If this had been a caricature of a white President, Clinton or Bush, you'd never read anything aboout it. That the Democratic Party and the President of the United States are playing the race card in most every oppertunity they get is shameful and damaging to our society as a whole. But then, they don't care if it generates votes.

(Report Comment)
Tony Black August 21, 2013 | 5:12 p.m.

Skip, would they have played with the lips on the Clinton or Bush caricature? As I said before, there is only one reason to play with a black mans lips and you know it.

(Report Comment)
J Karl Miller August 21, 2013 | 6:55 p.m.

Mr Knighlinger:
You actually took the time to count the words? Simply amazing.

(Report Comment)
stephen Kightlinger August 21, 2013 | 8:10 p.m.

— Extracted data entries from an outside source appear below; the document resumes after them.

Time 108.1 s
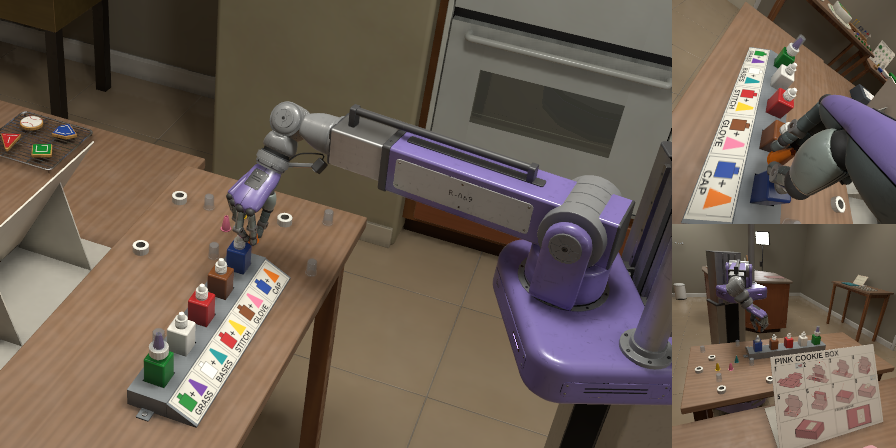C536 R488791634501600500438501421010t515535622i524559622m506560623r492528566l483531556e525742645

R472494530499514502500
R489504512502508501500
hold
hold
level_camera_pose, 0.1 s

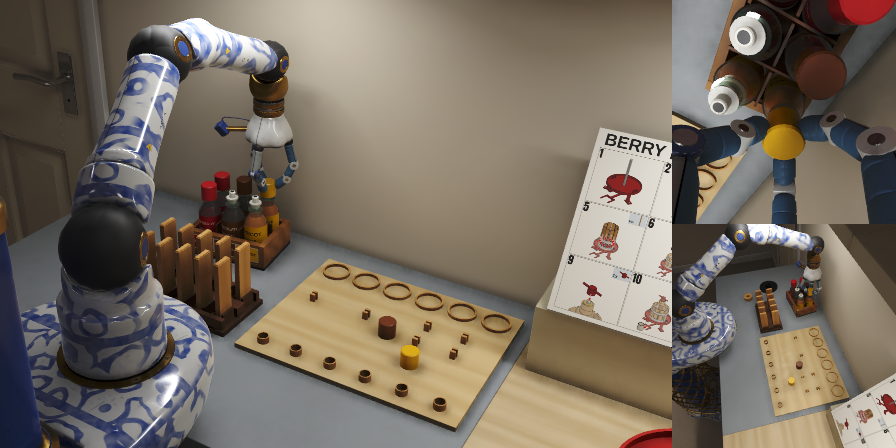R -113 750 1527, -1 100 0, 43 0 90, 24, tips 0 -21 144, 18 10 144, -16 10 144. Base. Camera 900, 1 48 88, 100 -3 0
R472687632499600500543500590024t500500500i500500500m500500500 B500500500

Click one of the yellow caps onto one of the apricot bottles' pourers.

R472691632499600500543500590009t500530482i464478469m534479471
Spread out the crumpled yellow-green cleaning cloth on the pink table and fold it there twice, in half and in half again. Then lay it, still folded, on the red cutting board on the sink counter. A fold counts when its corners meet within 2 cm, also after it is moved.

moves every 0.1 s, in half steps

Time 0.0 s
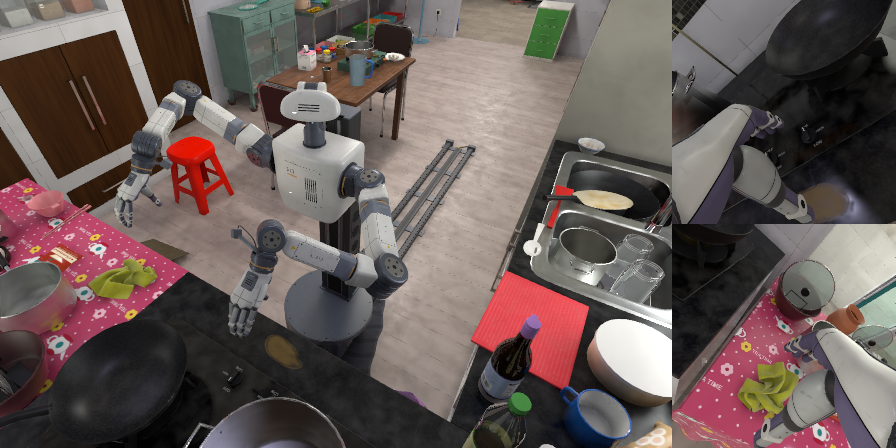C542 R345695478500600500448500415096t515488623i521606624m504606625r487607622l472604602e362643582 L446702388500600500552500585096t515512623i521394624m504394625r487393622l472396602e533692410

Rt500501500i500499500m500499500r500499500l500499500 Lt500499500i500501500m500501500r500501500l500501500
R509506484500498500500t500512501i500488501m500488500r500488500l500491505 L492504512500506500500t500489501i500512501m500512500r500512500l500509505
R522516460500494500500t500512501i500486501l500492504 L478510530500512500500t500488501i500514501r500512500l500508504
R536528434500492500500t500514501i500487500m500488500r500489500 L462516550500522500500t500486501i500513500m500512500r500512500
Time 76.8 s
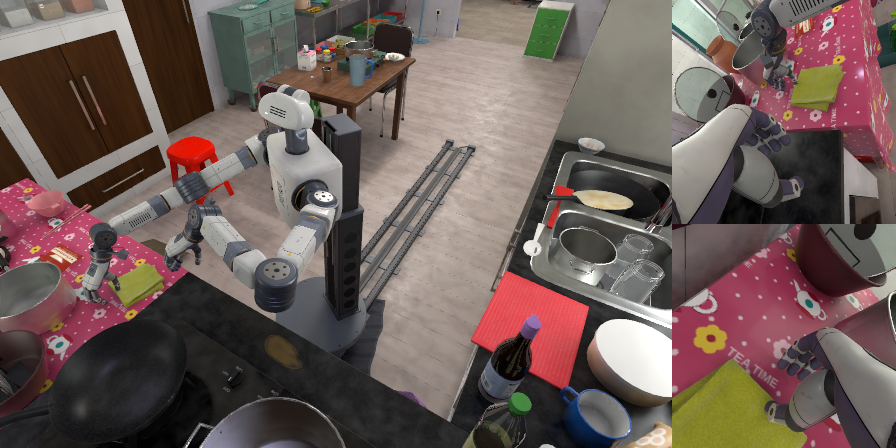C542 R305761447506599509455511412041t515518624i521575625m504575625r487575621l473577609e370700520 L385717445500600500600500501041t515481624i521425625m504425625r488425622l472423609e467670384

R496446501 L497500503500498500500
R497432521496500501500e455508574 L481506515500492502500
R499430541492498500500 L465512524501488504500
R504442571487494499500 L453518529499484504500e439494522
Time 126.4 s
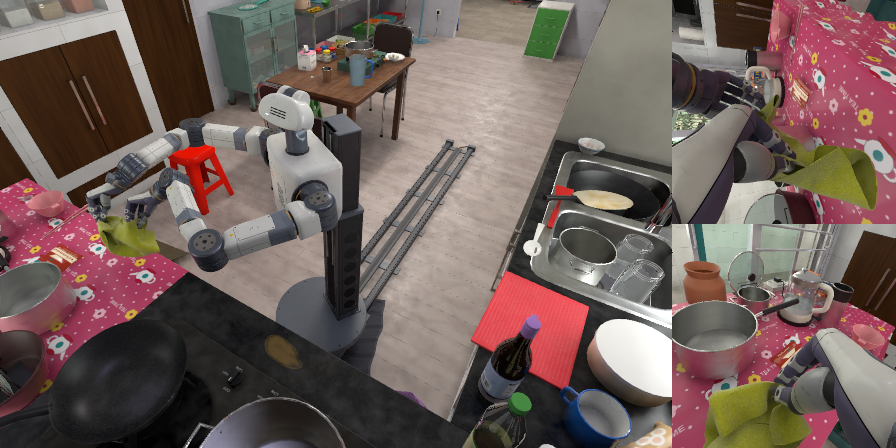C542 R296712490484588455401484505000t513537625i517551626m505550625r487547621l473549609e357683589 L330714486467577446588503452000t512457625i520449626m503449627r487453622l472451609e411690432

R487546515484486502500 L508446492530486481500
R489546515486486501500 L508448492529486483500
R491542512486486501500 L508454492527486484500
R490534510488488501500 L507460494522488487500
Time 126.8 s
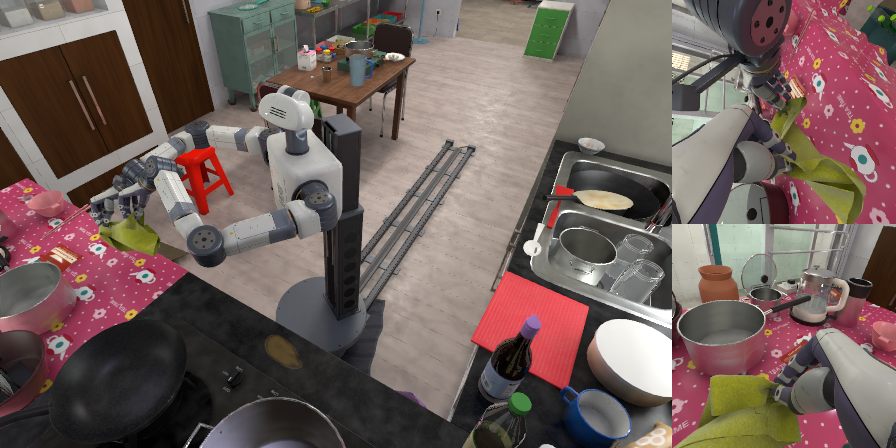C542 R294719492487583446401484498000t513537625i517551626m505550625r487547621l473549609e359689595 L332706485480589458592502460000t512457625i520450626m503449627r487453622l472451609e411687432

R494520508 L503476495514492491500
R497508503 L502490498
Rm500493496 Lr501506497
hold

Oh, Mr. Miller, I can't count to save my life. I just copy and paste into Word. Voila. It tells you. Took only 7.25 seconds.
Still, 881 words (even good ones like "brouhaha") seems to me to be a lot of words to tell people they have every right to be mad - but not too mad.
Also, isn't raising this whole thing again kind of getting out of the realm of rodeos and into the beating of dead horses?